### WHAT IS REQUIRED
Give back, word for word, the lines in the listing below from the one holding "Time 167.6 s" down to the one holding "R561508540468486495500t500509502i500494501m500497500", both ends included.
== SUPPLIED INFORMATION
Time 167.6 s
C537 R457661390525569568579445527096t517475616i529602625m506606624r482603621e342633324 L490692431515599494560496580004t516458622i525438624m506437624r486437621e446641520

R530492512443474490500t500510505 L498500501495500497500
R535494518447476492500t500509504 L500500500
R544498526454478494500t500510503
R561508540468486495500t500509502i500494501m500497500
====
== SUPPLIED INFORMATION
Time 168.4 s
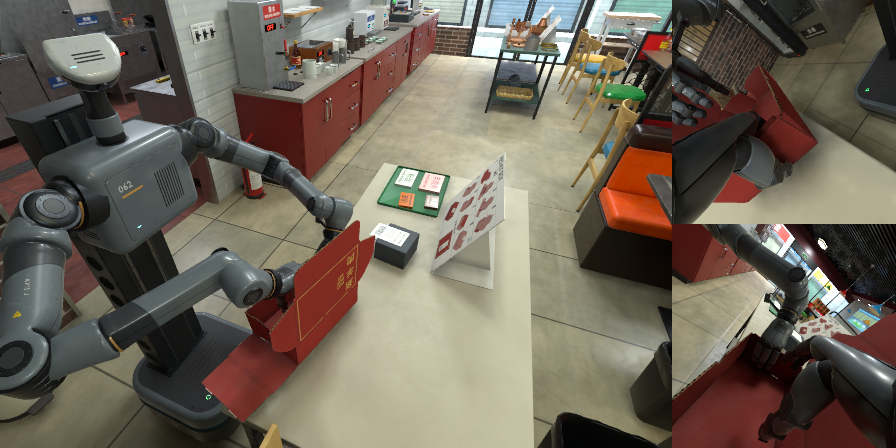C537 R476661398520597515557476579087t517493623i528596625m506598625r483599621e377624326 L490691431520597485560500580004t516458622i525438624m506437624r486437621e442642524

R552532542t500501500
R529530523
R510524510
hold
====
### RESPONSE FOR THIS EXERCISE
Time 167.6 s
C537 R457661390525569568579445527096t517475616i529602625m506606624r482603621e342633324 L490692431515599494560496580004t516458622i525438624m506437624r486437621e446641520

R530492512443474490500t500510505 L498500501495500497500
R535494518447476492500t500509504 L500500500
R544498526454478494500t500510503
R561508540468486495500t500509502i500494501m500497500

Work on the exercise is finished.